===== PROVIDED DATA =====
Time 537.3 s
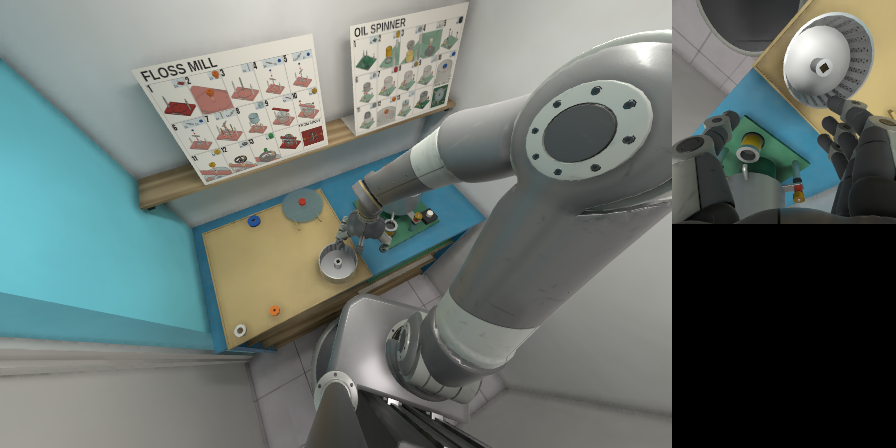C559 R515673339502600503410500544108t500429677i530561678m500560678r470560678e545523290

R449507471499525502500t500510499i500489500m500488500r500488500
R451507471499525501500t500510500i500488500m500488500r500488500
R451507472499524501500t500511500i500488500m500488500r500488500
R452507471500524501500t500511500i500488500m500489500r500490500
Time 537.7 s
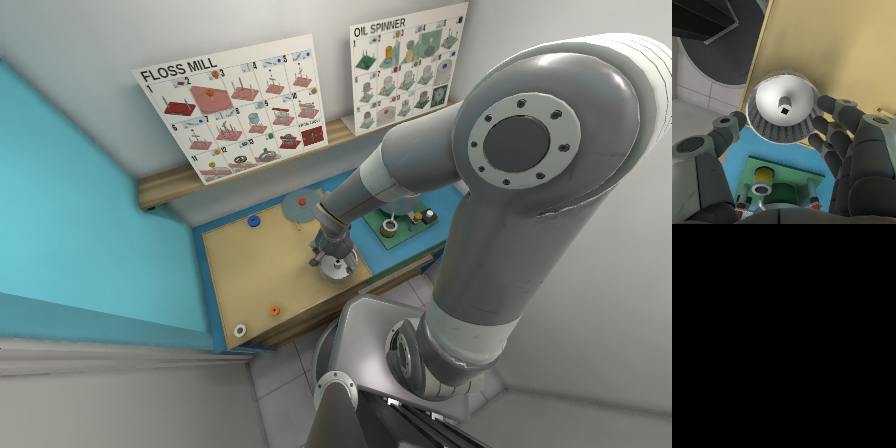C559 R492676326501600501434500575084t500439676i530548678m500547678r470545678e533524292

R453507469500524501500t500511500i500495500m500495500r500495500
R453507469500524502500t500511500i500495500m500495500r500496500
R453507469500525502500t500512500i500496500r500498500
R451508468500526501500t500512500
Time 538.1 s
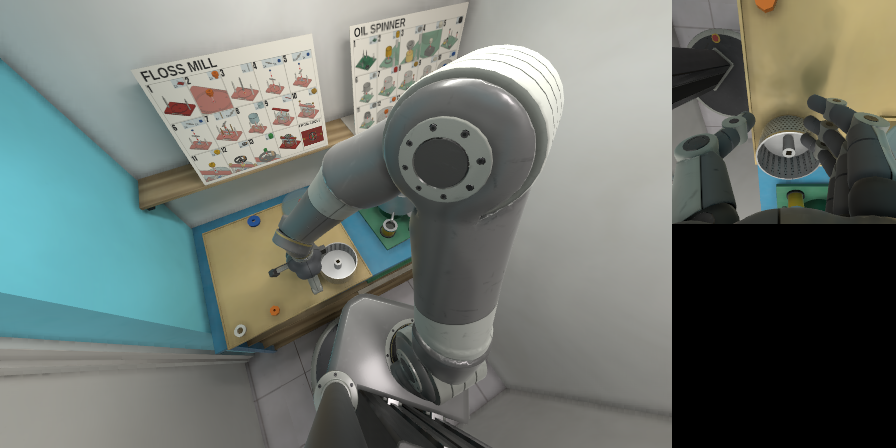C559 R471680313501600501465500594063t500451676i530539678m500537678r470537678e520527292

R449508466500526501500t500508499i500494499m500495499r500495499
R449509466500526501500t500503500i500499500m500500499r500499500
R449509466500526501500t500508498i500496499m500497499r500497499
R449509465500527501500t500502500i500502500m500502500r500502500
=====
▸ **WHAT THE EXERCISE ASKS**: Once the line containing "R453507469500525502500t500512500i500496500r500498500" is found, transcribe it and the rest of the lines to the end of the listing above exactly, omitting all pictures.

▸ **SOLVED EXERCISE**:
R453507469500525502500t500512500i500496500r500498500
R451508468500526501500t500512500
Time 538.1 s
C559 R471680313501600501465500594063t500451676i530539678m500537678r470537678e520527292

R449508466500526501500t500508499i500494499m500495499r500495499
R449509466500526501500t500503500i500499500m500500499r500499500
R449509466500526501500t500508498i500496499m500497499r500497499
R449509465500527501500t500502500i500502500m500502500r500502500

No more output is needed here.